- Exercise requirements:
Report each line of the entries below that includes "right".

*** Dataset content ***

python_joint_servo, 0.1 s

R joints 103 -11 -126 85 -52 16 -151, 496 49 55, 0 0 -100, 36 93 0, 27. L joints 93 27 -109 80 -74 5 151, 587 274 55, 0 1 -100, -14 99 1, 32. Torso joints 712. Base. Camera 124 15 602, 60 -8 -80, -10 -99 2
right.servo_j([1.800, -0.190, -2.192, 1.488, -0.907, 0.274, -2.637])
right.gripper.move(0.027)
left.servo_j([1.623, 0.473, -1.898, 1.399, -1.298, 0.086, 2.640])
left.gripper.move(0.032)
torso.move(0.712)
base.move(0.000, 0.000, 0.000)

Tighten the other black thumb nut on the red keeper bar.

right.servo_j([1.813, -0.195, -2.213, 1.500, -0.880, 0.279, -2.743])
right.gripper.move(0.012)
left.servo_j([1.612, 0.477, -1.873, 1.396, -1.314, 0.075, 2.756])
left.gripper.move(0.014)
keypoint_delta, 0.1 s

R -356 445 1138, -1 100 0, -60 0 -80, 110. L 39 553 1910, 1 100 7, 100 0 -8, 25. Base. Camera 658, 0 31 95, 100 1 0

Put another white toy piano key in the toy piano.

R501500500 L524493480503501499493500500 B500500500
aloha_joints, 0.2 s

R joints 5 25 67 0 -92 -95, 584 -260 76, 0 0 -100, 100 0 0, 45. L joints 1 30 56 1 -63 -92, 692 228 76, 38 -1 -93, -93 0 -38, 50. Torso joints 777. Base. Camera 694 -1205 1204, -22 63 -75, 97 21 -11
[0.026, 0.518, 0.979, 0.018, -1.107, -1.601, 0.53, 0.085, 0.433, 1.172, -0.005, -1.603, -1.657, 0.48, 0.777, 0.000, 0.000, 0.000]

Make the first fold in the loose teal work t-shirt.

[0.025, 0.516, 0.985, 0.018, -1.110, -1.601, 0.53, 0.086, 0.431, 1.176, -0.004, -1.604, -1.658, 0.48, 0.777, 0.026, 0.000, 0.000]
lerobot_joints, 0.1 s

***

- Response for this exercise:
right.servo_j([1.800, -0.190, -2.192, 1.488, -0.907, 0.274, -2.637])
right.gripper.move(0.027)
right.servo_j([1.813, -0.195, -2.213, 1.500, -0.880, 0.279, -2.743])
right.gripper.move(0.012)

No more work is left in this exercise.